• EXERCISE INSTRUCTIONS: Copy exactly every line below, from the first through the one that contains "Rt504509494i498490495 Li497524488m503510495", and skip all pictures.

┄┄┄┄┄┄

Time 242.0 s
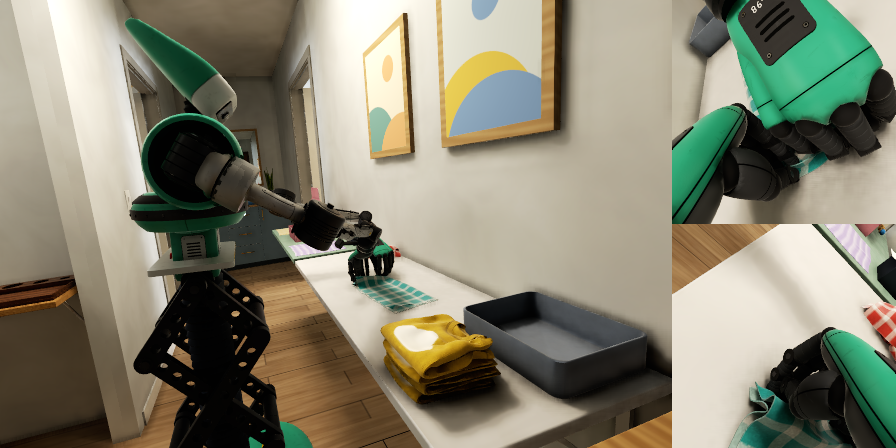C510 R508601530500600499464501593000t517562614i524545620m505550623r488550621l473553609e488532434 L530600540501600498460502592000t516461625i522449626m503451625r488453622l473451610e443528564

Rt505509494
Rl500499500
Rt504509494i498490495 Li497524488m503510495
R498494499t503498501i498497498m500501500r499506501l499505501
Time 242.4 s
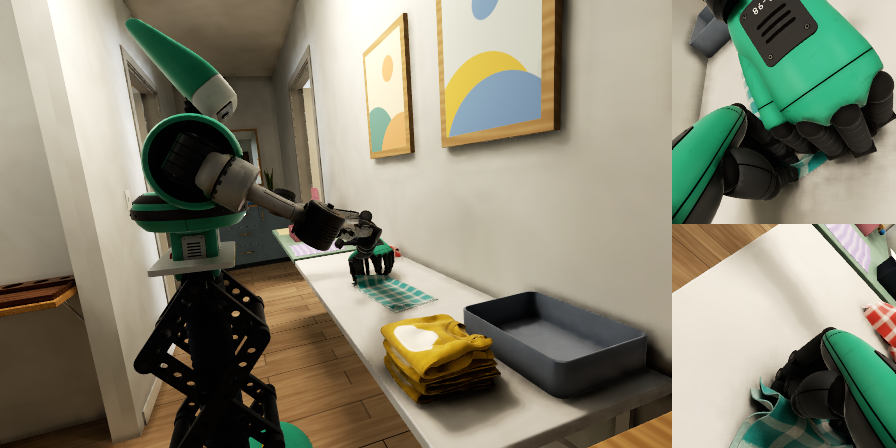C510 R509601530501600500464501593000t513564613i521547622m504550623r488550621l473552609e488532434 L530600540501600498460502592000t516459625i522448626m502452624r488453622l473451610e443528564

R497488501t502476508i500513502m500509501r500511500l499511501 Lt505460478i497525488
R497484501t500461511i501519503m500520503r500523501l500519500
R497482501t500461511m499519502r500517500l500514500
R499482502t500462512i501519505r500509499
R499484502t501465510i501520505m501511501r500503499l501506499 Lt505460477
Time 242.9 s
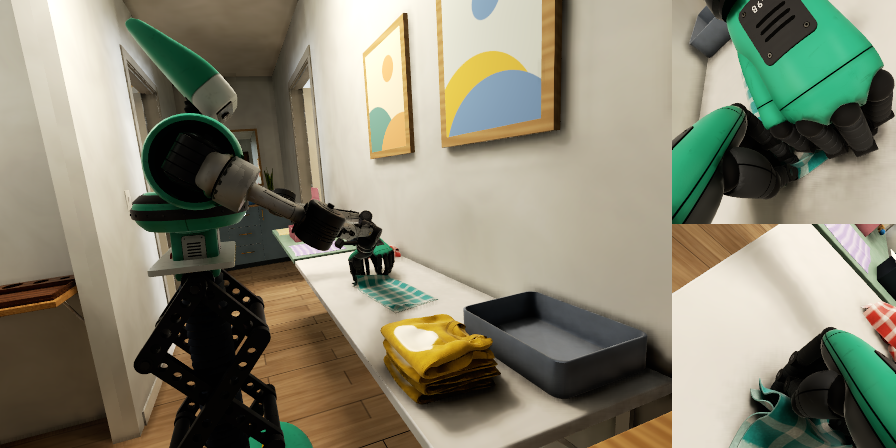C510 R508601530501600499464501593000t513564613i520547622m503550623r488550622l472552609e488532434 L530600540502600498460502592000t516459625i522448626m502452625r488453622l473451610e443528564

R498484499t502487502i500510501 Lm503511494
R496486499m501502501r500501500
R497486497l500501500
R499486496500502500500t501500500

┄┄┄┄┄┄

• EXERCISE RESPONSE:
Time 242.0 s
C510 R508601530500600499464501593000t517562614i524545620m505550623r488550621l473553609e488532434 L530600540501600498460502592000t516461625i522449626m503451625r488453622l473451610e443528564

Rt505509494
Rl500499500
Rt504509494i498490495 Li497524488m503510495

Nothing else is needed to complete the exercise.